According to a new study, non-invasive brain stimulation can restore normal motor skill acquisition in persons with decreased learning capacities, such as those caused by age.
Unsurprisingly, there is a lot of study being done to figure out how humans develop sequential motor abilities, with the majority of studies being conducted on healthy young people. Studies on older people (and common experience) reveal that the older we become, the more difficult and time-consuming it is to learn new motor abilities, implying an age-related decline in learning ability.

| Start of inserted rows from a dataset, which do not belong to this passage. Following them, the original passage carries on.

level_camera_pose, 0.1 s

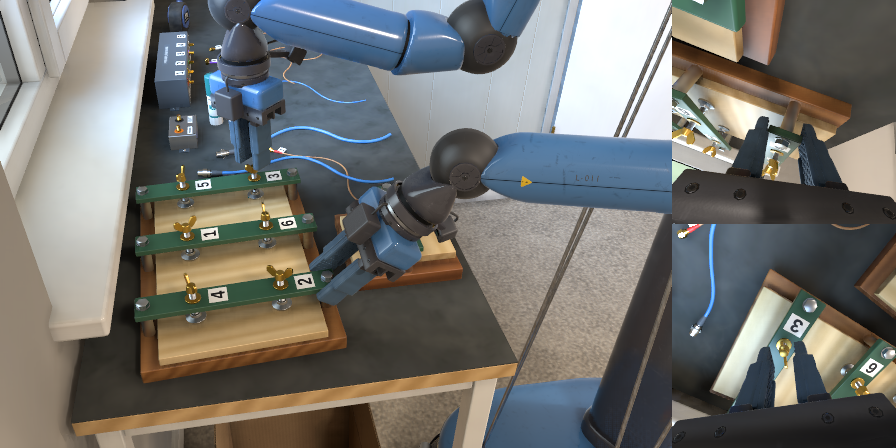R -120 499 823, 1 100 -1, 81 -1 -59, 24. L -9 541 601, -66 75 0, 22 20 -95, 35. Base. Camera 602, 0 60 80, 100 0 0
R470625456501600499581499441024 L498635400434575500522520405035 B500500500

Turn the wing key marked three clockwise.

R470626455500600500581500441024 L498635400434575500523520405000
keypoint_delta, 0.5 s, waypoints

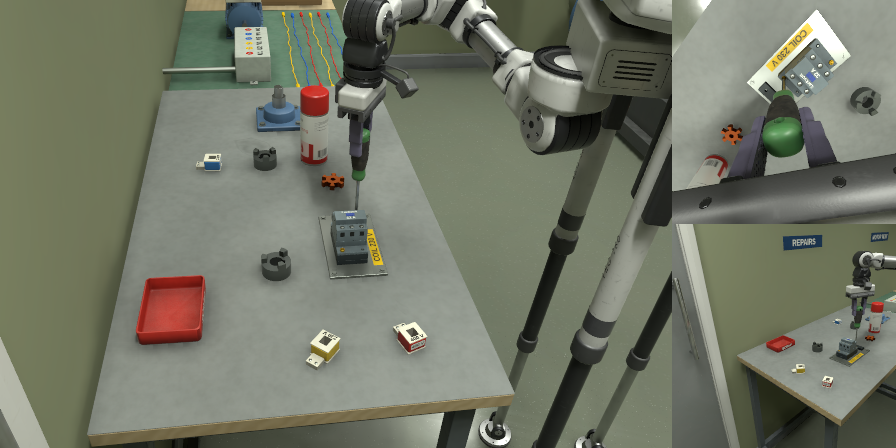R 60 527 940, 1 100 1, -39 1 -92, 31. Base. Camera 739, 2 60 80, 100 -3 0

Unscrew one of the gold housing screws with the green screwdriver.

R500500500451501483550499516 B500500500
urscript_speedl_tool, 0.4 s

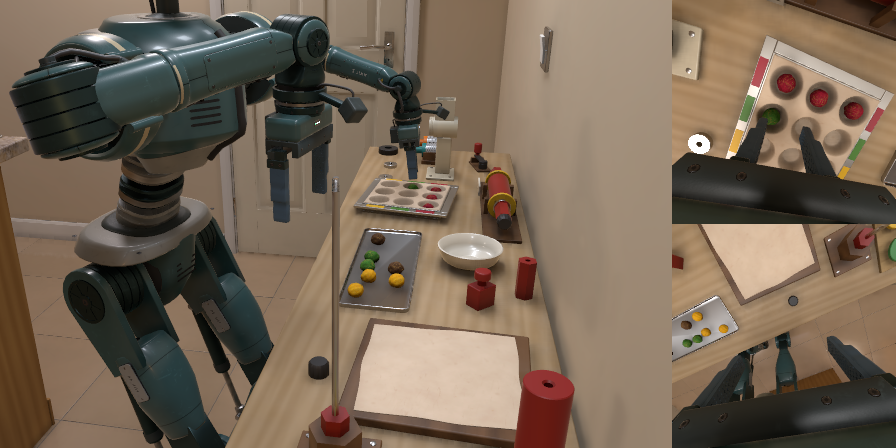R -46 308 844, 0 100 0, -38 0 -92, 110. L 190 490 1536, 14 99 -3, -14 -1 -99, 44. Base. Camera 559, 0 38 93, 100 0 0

“As learning is crucial for continuously adapting and staying integrated in daily life, improving these impaired functions will help to maintain the quality of life as we age, especially in view of the constant increase in life expectancy seen worldwide,” says Professor Friedhelm Hummel who holds the Defitech Chair of Clinical Neuroengineering at EPFL’s School of Life Sciences.
Hummel and his PhD student Pablo Maceira-Elvira discovered that transcranial brain stimulation can enhance age-related deficits in acquiring new motor skills in a recent research.
The “finger-tapping task” was employed in the study to assess how well a person learns new motor abilities. It entails inputting a series of numbers as quickly and precisely as possible. The task is useful in research because it resembles occupations requiring great dexterity, such as playing the piano or typing on a keyboard, while also offering an objective measure of “progress,” defined as a person increasing their speed without losing accuracy.
This is referred to by scientists as a “shift in the speed-accuracy tradeoff,” and it is a critical element of learning. One method the brain accomplishes this transition is by combining individual motor movements into what are known as “motor chunks”: spontaneously forming brain structures that lower a person’s mental burden while maximising the mechanical execution of the motor sequence. “Motor chunks emerge reliably when young adults train on the finger-tapping task, but previous studies show either lacking or deficient motor chunks in older adults,” says Pablo Maceira-Elvira.
The study initially taught and assessed groups of younger and older individuals on a novel finger-tapping activity, revealing significant differences between the two. Young adults acquired the finger-tapping activity most effectively by emphasising accuracy improvement during their first training session and focused on speed improvement thereafter. As a result, the speed-accuracy tradeoff shifted, allowing efficient motor pieces to form early on.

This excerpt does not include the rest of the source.